You need Developer permissions or higher to move a wiki page. To do so:

  1. Click the edit icon ({pencil}).
  2. Add the new path to the Title field.
  3. Click Save changes.

For example, if you have a wiki page called about under company and you want to move it to the wiki's root:

  1. Click the edit icon ({pencil}).
  2. Change the Title from about to /about.
  3. Click Save changes.

If you want to do the opposite:

  1. Click the edit icon ({pencil}).
  2. Change the Title from about to company/about.
  3. Click Save changes.

Viewing a list of all created wiki pages

  • Introduced in GitLab 13.5, wiki pages are displayed as a nested tree in the sidebar and pages overview.

Every wiki has a sidebar from which a short list of the created pages can be found. The list is ordered alphabetically.

Wiki sidebar

If you have many pages, not all will be listed in the sidebar. Click on View All Pages to see all of them.

Viewing the history of a wiki page

The changes of a wiki page over time are recorded in the wiki's Git repository, and you can view them by clicking the Page history button.

From the history page you can see the revision of the page (Git commit SHA), its author, the commit message, and when it was last updated.

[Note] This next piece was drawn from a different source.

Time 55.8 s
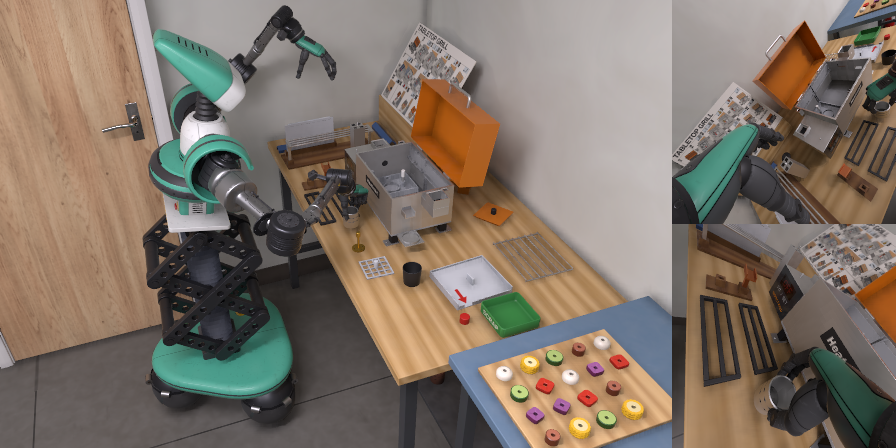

To see how a previous version of the page looked like, click on a revision number in the Page version column.

Wiki page history

Viewing the changes between page versions

Introduced in GitLab 13.2.

Similar to versioned diff file views, you can see the changes made in a given Wiki page version:

  1. Navigate to the Wiki page you're interested in.

  2. Click on Page history to see all page versions.

  3. Click on the commit message in the Changes column for the version you're interested in:

    Wiki page changes

Wiki activity records

Wiki events (creation, deletion, and updates) are tracked by GitLab and displayed on the user profile, group, and project activity pages.

Adding and editing wiki pages locally

Since wikis are based on Git repositories, you can clone them locally and edit them like you would do with every other Git repository.

On the right sidebar, click on Clone repository and follow the on-screen instructions.

Files that you add to your wiki locally must have one of the following supported extensions, depending on the markup language you wish to use, otherwise they will not display when pushed to GitLab:

  • Markdown extensions: .mdown, .mkd, .mkdn, .md, .markdown.
  • AsciiDoc extensions: .adoc, .ad, .asciidoc.
  • Other markup extensions: .textile, .rdoc, .org, .creole, .wiki, .mediawiki, .rst.

Customizing sidebar

On the project's Wiki page, there is a right side navigation that renders the full Wiki pages list by default, with hierarchy.

To customize the sidebar, you can create a file named _sidebar to fully replace the default navigation.

WARNING: Unless you link the _sidebar file from your custom nav, to edit it you'll have to access it directly from the browser's address bar by typing: https://gitlab.com/<namespace>/<project_name>/-/wikis/_sidebar (for self-managed GitLab instances, replace gitlab.com with your instance's URL).

Example for _sidebar (using Markdown format):

### [Home](home)

- [Hello World](hello)
- [Foo](foo)
- [Bar](bar)

---

- [Sidebar](_sidebar)

Support for displaying a generated table of contents with a custom side navigation is planned.